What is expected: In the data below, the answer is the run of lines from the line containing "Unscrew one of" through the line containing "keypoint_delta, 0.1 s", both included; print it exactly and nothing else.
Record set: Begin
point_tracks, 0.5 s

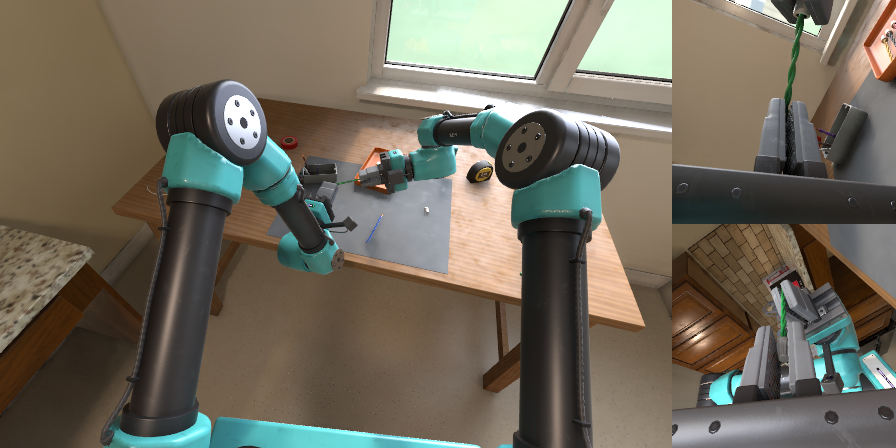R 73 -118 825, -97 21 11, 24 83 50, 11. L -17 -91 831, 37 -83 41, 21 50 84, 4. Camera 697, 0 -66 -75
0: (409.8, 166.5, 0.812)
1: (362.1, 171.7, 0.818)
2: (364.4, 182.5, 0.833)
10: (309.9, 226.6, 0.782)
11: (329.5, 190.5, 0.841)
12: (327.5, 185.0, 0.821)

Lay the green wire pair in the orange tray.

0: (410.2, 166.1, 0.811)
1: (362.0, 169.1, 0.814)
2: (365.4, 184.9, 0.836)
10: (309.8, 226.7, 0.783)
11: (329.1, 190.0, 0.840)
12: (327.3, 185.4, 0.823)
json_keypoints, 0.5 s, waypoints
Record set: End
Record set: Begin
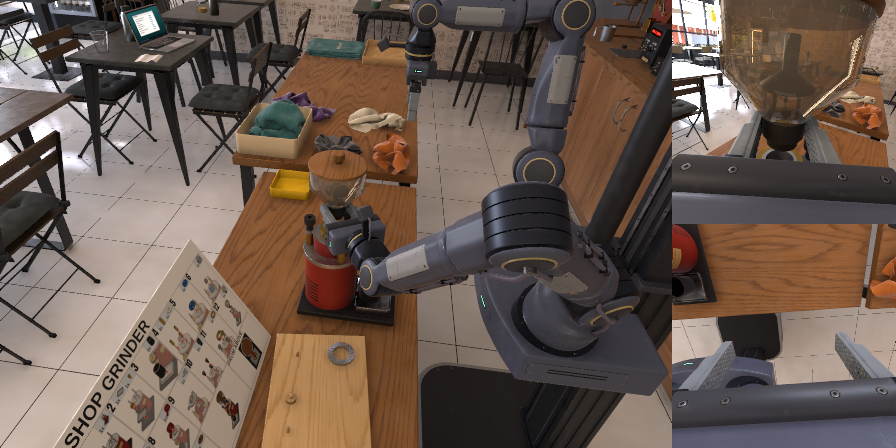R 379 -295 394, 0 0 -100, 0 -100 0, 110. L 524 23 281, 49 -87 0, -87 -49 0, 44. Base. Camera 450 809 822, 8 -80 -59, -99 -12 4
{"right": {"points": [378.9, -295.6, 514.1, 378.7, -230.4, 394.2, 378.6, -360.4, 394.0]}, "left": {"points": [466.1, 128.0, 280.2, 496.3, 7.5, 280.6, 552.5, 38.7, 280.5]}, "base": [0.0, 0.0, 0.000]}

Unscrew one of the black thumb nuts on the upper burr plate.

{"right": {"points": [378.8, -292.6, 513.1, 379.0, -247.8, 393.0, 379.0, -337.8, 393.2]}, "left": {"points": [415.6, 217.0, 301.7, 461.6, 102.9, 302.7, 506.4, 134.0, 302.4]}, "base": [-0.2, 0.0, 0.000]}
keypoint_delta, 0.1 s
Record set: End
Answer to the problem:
Unscrew one of the black thumb nuts on the upper burr plate.

{"right": {"points": [378.8, -292.6, 513.1, 379.0, -247.8, 393.0, 379.0, -337.8, 393.2]}, "left": {"points": [415.6, 217.0, 301.7, 461.6, 102.9, 302.7, 506.4, 134.0, 302.4]}, "base": [-0.2, 0.0, 0.000]}
keypoint_delta, 0.1 s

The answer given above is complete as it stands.